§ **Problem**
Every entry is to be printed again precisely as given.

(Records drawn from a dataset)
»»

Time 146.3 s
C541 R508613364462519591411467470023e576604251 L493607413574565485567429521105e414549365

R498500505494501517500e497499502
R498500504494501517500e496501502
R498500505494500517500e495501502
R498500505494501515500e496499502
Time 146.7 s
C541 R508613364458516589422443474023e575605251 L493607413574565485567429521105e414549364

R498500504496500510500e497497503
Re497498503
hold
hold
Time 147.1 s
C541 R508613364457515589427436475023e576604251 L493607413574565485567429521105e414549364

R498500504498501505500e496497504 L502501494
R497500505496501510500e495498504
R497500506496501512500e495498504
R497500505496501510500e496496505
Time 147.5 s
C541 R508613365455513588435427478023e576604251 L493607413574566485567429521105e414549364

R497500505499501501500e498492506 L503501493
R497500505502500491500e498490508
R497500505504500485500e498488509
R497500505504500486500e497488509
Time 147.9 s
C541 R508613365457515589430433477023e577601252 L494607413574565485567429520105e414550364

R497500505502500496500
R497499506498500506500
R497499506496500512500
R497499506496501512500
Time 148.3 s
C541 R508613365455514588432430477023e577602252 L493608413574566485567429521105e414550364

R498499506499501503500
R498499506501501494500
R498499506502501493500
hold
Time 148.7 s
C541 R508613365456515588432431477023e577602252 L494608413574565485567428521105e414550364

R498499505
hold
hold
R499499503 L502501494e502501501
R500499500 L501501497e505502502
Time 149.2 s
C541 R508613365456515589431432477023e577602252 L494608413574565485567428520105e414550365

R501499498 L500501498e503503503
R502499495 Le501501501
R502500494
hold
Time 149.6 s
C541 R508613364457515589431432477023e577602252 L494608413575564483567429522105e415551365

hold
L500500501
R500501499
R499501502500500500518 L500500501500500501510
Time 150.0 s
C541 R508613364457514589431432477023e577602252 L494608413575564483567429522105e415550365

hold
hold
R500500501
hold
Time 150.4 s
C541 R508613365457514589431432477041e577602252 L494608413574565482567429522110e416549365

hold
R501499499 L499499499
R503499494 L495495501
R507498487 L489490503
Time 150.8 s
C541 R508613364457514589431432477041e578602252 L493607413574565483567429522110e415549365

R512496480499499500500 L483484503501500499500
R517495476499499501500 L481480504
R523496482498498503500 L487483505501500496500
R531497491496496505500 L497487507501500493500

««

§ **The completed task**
Time 146.3 s
C541 R508613364462519591411467470023e576604251 L493607413574565485567429521105e414549365

R498500505494501517500e497499502
R498500504494501517500e496501502
R498500505494500517500e495501502
R498500505494501515500e496499502
Time 146.7 s
C541 R508613364458516589422443474023e575605251 L493607413574565485567429521105e414549364

R498500504496500510500e497497503
Re497498503
hold
hold
Time 147.1 s
C541 R508613364457515589427436475023e576604251 L493607413574565485567429521105e414549364

R498500504498501505500e496497504 L502501494
R497500505496501510500e495498504
R497500506496501512500e495498504
R497500505496501510500e496496505
Time 147.5 s
C541 R508613365455513588435427478023e576604251 L493607413574566485567429521105e414549364

R497500505499501501500e498492506 L503501493
R497500505502500491500e498490508
R497500505504500485500e498488509
R497500505504500486500e497488509
Time 147.9 s
C541 R508613365457515589430433477023e577601252 L494607413574565485567429520105e414550364

R497500505502500496500
R497499506498500506500
R497499506496500512500
R497499506496501512500
Time 148.3 s
C541 R508613365455514588432430477023e577602252 L493608413574566485567429521105e414550364

R498499506499501503500
R498499506501501494500
R498499506502501493500
hold
Time 148.7 s
C541 R508613365456515588432431477023e577602252 L494608413574565485567428521105e414550364

R498499505
hold
hold
R499499503 L502501494e502501501
R500499500 L501501497e505502502
Time 149.2 s
C541 R508613365456515589431432477023e577602252 L494608413574565485567428520105e414550365

R501499498 L500501498e503503503
R502499495 Le501501501
R502500494
hold
Time 149.6 s
C541 R508613364457515589431432477023e577602252 L494608413575564483567429522105e415551365

hold
L500500501
R500501499
R499501502500500500518 L500500501500500501510
Time 150.0 s
C541 R508613364457514589431432477023e577602252 L494608413575564483567429522105e415550365

hold
hold
R500500501
hold
Time 150.4 s
C541 R508613365457514589431432477041e577602252 L494608413574565482567429522110e416549365

hold
R501499499 L499499499
R503499494 L495495501
R507498487 L489490503
Time 150.8 s
C541 R508613364457514589431432477041e578602252 L493607413574565483567429522110e415549365

R512496480499499500500 L483484503501500499500
R517495476499499501500 L481480504
R523496482498498503500 L487483505501500496500
R531497491496496505500 L497487507501500493500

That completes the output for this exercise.